Milwaukee World Superbike boss Shaun Muir says he would like his squad “to be considered” for factory tie-ups with BMW and Suzuki in 2019.
Aprilia withdrew its factory involvement from WSBK at the end 2015 to focus on its fledgling MotoGP works effort, but put more involvement back into WSBK with Muir’s team last season.
Muir confirmed to Motorsport.com that “constructive” talks with Aprilia have taken place about extending their partnership, and hasn’t ruled out running RSV4s in ’19.
But, should Aprilia withdraw again, Muir will look at running Ducati machinery, and also suggested a partnership with BMW or Suzuki could be possible if either marque can offer full factory support.
“We had a constructive meeting with Aprilia,” Muir said. “In the next 10 days it will become very clear which direction we go.
“Not really before BMW decides to have a full factory deal [will we consider them]. But we would like to be considered for this if it happens.
“The same with Suzuki.
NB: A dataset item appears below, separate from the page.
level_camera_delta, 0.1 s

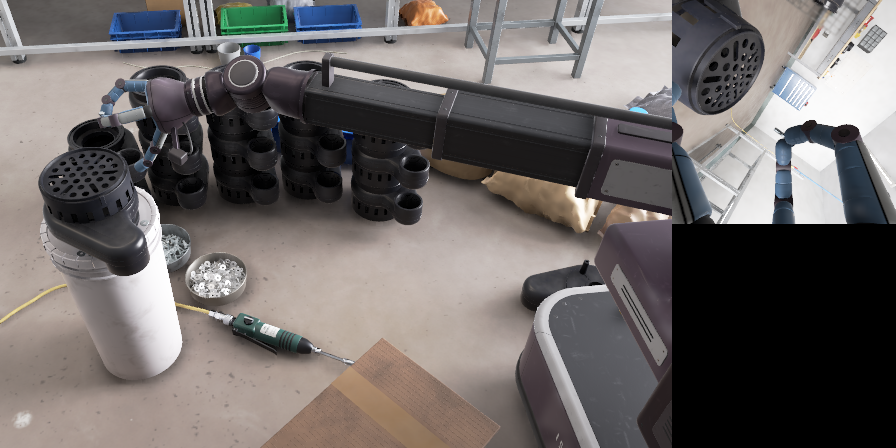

We would like to be considered for this if they have a factory deal.
“If nothing like this happens, we would explore leasing Ducatis. First things first is to get everything on the table and then we can make a sensible decision, a rational decision.”
Pressed on whether a decision on the futures of Eugene Laverty and Lorenzo Savadori had been made, Muir replied: “Nothing clear. For sure I want to talk now with my two riders.
“The contract with Lorenzo is with Aprilia, the contract with Eugene is with myself. I have an open mind.
“For sure before I talk to the riders I need to have a bike to sell the riders. Also I need to understand which riders are available.”
Laverty bemoans lack of Aprilia support
Laverty says his back-to-back podium finishes in America and at Misano this season was an “SMR effort”, as Aprilia’s support for the team has been lacking since the middle of last year.
Struggling to stop the bike for much of this season, Laverty says a “true factory team” would have fixed this issue sooner, and believes Aprilia’s lack of support has “made the bike dangerous.”
“The first half of last year, because let’s say up to Laguna Seca last year there was a lot of factory support,” said the Irishman, who returned to WSBK last year after a spell in MotoGP.
“I think mid-season, whenever I went second position or fourth position on the Friday afternoon at Laguna Seca, I said ‘yeah, we have a bike that can be on the podium here’.
“Unfortunately it took us one year to get that. The bike hasn’t changed that much to get that, we haven’t received many updates from Aprilia.
“So this year it’s been a lot of SMR, it’s been an SMR effort this year.”
He added: “There’s one limitation that we’ve really had for this last year, and now in Portugal I think we’re finally going to get something to make the bike stop better.
“But that’s taken too long. If you’re really a true factory team, we should have had that in the winter because that’s always been a problem and it’s made this bike dangerous.”